DeepL Voice is the ‘next-generation’ of AI translation.
German technology darling DeepL (finally) launches a voice to text service. DeepL Voice converts audio from video or live conversations into text.
DeepL allows users to listen to someone speak a language that they don’t know and have it automatically translated into a language that they do understand — in real time.Currently, the new feature works with English, German, Japanese and Korean, as well as Swedish, Dutch, French Turkish, Polish, Portuguese Russian, Spanish and Italian.
The launch of DeepL Voice is exciting because it uses the same neural networks that the company’s text to text offering, whichclaims is the ‘world’s best’ AI translator.
I’m eager to try a voice to text translator that might actually work as someone who has just moved to a different country. All the ones I have tried so far don’t work in real-time – there is a lag which makes them useless – and the translation quality of the software is poor.
To have face-to-face conversation, you can launch DeepL Voice and place it in front of the other speaker. It displays your conversation on each device so that everyone can easily follow the translations.
DeepL Voice can be integrated into Microsoft Teams to allow video-conferencing across language barriers. The captions for the translated text appear in a sidebar. It is yet to be seen if DeepL Voice will soon be available on platforms such as Zoom or Google Meet.
This is DeepL’s first offering of this kind, but it won’t be its last. Jarek Kutylowski, DeepL’s CEO and founder referred to Real-time Voice Translationas the “Next Frontier” for the company. Jarek Kutylowski, DeepL’s CEO and founder, said that real-time voice translation is a completely different story.
“When you translate speech as it occurs, you have to deal with incomplete input, latency, pronunciation issues and more. All of these can lead inaccurate translations and a poor user experience.

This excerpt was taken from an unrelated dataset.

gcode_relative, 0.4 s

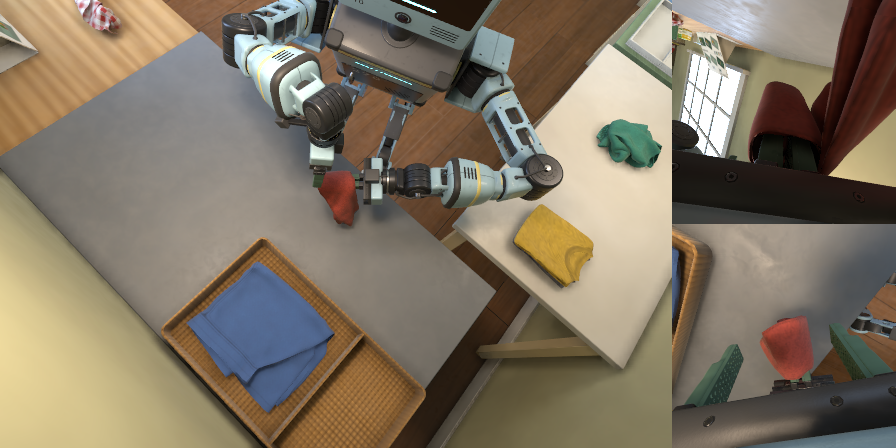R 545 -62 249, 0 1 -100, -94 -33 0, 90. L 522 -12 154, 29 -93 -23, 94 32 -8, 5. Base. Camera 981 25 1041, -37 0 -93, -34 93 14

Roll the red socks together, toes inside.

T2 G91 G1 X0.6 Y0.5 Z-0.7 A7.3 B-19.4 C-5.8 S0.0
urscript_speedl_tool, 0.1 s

Kutylowski said, “We built a solution that would take all of these factors into account and allow businesses to break down the language barrier by enabling them communicate in multiple languages when required.”The quality of DeepL Voice will likely set it apart from other voice-to text translation providers.
From an engineering perspective, DeepL’s technology success is based on the architecture of its neural network, the input provided by human editors, as well as the training data. Kutylowski believes that DeepL has an advantage over its competitors, and this is focus.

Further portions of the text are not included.